Shipments of the vaccine shown 95 percent effective in large-scale phase three clinical trials could begin within hours following the FDA’s decision, pending final review from officials within the Center for Biologics Evaluation and Research.

The FDA advisory committee dictating authorization voted 17-4 to greenlight the Pfizer vaccine’s approval with one member abstaining. According to Fox News, some raised issue over limited evidence related to use in 16 and 17-year-olds.

The FDA’s decision to approve the vaccine under the White House initiative led by President Donald Trump, Operation Warp Speed, comes after Canada, the United Kingdom and Bahrain similarly approved Pfizer’s product for emergency use.

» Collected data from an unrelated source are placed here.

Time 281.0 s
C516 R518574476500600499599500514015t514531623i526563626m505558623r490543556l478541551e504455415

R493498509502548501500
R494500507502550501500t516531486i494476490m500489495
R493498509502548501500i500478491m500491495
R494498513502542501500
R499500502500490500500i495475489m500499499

An advisory panel at the Centers for Disease Control voted at the start of the month to prioritize health care workers and nursing home patients first, considering older patients are at higher risk of serious complications from infection. Trump signed an executive order at a White House vaccine summit this week ordering American vaccine makers to prioritize U.S. citizens first, threatening to invoke the World War II-era Defense Production Act to ramp up production if necessary. However, Operation Warp Speed’s top scientist Dr. Moncef Slaoui was unsure how enforcement of the law in the pandemic context could work.

While the first round of Pfizer vaccines will be limited, another vaccine could soon be granted FDA approval. Biotechnical company Moderna’s vaccine has shown to be 94.5 percent effective in large-scale trials. A third vaccine developed by AstraZeneca and Oxford University was shown up to 90 percent in providing immunization from the novel coronavirus.